I am applying community detection algorithms to a weighted network. The weight is just a number comprised between 0 and 1. What is puzzling me is that the partition returned by the multilevel.community method seems to depend on the scaling of the weights, i.e. if one multiplies the weight by 10 etc., whereas the fastgreedy.community method is not affected by this scaling issue, i.e. the partitions are always the same irrespective of the scale.
library(igraph)
a <- read.csv("example.csv",header=TRUE)
h <- graph.data.frame(a, directed=FALSE)
h <- simplify(h, remove.multiple=TRUE, remove.loops=TRUE)
memberships <- list()
fg <- fastgreedy.community(h,weights=E(h)$weight)

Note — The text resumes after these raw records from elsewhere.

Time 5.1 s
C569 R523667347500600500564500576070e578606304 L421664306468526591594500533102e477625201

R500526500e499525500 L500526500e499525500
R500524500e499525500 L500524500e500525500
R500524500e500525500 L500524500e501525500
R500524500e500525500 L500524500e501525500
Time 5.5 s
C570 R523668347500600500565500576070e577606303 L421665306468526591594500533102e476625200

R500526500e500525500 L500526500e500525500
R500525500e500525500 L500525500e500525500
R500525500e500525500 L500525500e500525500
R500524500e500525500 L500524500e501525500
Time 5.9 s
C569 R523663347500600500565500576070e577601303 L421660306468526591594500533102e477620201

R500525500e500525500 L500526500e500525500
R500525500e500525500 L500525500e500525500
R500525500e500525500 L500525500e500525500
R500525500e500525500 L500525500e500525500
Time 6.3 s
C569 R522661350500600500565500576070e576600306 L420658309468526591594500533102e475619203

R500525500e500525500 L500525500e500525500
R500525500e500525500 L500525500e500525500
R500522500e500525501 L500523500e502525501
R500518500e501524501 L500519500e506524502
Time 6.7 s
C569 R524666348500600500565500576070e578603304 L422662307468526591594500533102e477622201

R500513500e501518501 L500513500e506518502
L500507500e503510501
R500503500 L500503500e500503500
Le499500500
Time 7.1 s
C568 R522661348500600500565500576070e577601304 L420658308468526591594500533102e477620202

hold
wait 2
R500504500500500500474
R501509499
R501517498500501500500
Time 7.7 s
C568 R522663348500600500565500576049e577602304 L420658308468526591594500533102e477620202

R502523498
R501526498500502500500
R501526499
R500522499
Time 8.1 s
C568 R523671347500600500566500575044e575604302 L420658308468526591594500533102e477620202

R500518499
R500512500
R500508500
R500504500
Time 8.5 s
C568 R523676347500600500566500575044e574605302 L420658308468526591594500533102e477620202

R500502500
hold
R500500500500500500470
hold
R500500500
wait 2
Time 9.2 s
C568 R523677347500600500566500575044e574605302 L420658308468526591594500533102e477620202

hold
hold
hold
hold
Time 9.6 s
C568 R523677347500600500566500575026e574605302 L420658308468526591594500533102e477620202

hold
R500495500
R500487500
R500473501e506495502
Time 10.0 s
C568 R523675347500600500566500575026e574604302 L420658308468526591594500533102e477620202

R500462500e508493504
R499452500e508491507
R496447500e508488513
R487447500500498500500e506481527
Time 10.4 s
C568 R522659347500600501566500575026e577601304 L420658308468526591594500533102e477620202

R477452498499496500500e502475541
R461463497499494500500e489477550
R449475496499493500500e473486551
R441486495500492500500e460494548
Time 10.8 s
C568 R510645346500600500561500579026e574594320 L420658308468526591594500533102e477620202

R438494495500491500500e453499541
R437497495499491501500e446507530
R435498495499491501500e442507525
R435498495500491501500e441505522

memberships$`fg` <- fg$membership
fg10 <- fastgreedy.community(h,weights=E(h)$weight*10)
memberships$`fg10` <- fg10$membership
fg100 <- fastgreedy.community(h,weights=E(h)$weight*100)
memberships$`fg100` <- fg100$membership
lm <- multilevel.community(h,weights=E(h)$weight)
memberships$`lm` <- lm$membership
lm10 <- multilevel.community(h,weights=E(h)$weight*10)
memberships$`lm10` <- lm10$membership
lm100 <- multilevel.community(h,weights=E(h)$weight*100)
memberships$`lm100` <- lm100$membership
names=V(h)$name
out <- as.data.frame(memberships)
commun <- cbind(names,out)
Any help would be appreciated. Thanks a lot for the wonderful package you maintain.